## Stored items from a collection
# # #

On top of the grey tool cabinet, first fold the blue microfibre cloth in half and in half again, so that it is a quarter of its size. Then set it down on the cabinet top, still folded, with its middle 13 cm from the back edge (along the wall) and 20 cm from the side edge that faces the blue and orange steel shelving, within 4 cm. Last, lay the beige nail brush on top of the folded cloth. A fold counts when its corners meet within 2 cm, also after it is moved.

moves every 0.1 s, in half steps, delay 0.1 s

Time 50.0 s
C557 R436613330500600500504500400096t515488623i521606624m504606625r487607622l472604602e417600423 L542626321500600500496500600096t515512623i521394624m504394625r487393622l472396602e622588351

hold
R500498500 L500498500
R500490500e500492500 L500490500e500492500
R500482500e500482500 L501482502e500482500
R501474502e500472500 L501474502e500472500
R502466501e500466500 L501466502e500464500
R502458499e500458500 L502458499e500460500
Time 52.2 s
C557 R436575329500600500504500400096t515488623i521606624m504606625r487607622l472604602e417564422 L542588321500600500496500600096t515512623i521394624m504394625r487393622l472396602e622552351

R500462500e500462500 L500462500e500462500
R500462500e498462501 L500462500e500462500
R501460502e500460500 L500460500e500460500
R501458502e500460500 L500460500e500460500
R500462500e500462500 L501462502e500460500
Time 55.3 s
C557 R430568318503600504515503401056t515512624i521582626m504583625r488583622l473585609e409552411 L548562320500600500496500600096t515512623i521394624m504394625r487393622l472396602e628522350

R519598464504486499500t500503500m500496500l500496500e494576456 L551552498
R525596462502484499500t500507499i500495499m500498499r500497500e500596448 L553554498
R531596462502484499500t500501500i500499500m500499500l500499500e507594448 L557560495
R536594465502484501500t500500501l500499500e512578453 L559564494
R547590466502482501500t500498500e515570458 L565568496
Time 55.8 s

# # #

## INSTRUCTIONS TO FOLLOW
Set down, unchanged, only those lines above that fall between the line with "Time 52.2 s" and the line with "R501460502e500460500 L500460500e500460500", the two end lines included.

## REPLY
Time 52.2 s
C557 R436575329500600500504500400096t515488623i521606624m504606625r487607622l472604602e417564422 L542588321500600500496500600096t515512623i521394624m504394625r487393622l472396602e622552351

R500462500e500462500 L500462500e500462500
R500462500e498462501 L500462500e500462500
R501460502e500460500 L500460500e500460500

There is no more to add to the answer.